When the invariant fires, the broker emits a WARNING with structured fields:

extra={"event": "lease_lost", "phase": "terminal" | "retry",
       "row_id": ..., "queue": ..., "deliveries_count": ...}

Recurring event=lease_lost records mean lease_ttl_seconds < handler P99 — that's the operator playbook signal. Log-pipeline aggregators can alert on the event field without parsing the message.

At-least-once delivery

The row is removed from the table only after the handler completes successfully. If the worker dies mid-handler, the lease expires and another worker re-claims the row. The same applies if the handler ran but the worker crashed before the terminal DELETE landed.

The trade-off: handlers must be idempotent. A handler that succeeded but whose DELETE failed to land will be retried.

Opt-in DLQ on terminal failure

By default, terminal failures DELETE the row — no archive table, no dead-letter queue. Pass dlq_table=make_dlq_table(metadata) to the broker and terminal-by-failure rows are copied into a sibling audit table in the same Postgres statement as the DELETE:

from faststream_outbox import OutboxBroker, make_dlq_table, make_outbox_table

metadata = MetaData()
outbox_table = make_outbox_table(metadata, table_name="outbox")
dlq_table = make_dlq_table(metadata, table_name="outbox_dlq")
broker = OutboxBroker(engine, outbox_table=outbox_table, dlq_table=dlq_table)

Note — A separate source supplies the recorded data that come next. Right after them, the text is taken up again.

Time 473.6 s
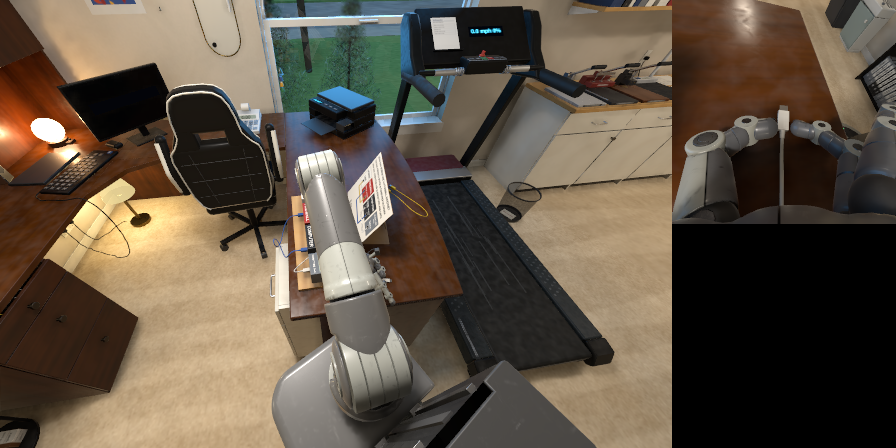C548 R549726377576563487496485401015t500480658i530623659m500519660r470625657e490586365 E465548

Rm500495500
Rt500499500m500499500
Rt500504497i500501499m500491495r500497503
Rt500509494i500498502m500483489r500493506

Successful rows are never archived — the success path stays a plain DELETE. Three failure paths land in the DLQ with a failure_reason column: max_deliveries, retry_terminal, rejected. Atomicity is via a single CTE (DELETE … RETURNINGINSERT INTO <dlq>), so DLQ-write failures roll back the DELETE — misconfiguration surfaces as outbox growth plus lease_lost spikes rather than silent audit loss. When dlq_table is configured, broker.validate_schema() checks both tables in one call and reports drift on either one. See the Dead-letter queue page for the schema, atomicity, and retention story.

If you don't want a DLQ, you can still preserve failed messages by logging from the handler before the terminal failure propagates, or by attaching an audit column to the outbox table (the schema validator ignores extras you add).

Failure modes

  • Handlers must be idempotent. Crash between commit-of-handler-side-effects and the broker's DELETE re-delivers the message.
  • Best-effort ordering only. FOR UPDATE SKIP LOCKED does not preserve strict order under concurrent workers. If you need strict per-aggregate ordering, route to a single subscriber and run a single worker.
  • DLQ is opt-in. Without dlq_table=, terminal failures DELETE the row.

Relay to Kafka / RabbitMQ / NATS / Redis

Relay outbox rows to Kafka / RabbitMQ / NATS / Redis with a single decorator → Relay tutorial.

Acknowledgements

The architecture of this package is heavily informed by Arseniy Popov's PR #2704 (feat: add sqla broker) on upstream FastStream — the FastStream broker/registrator/subscriber wiring, the SELECT … FOR UPDATE SKIP LOCKED fetch-and-claim CTE, the retry strategy hierarchy, and the in-transaction publish contract all originate from there. This package is a Postgres-only reimplementation that diverges in storage model (lease tokens instead of an explicit state column, opt-in DLQ instead of a mandatory archive table), loop structure (two loops instead of four), wake-up mechanism (LISTEN/NOTIFY), and adds timer mechanics. Credit for the original design belongs to Arseniy.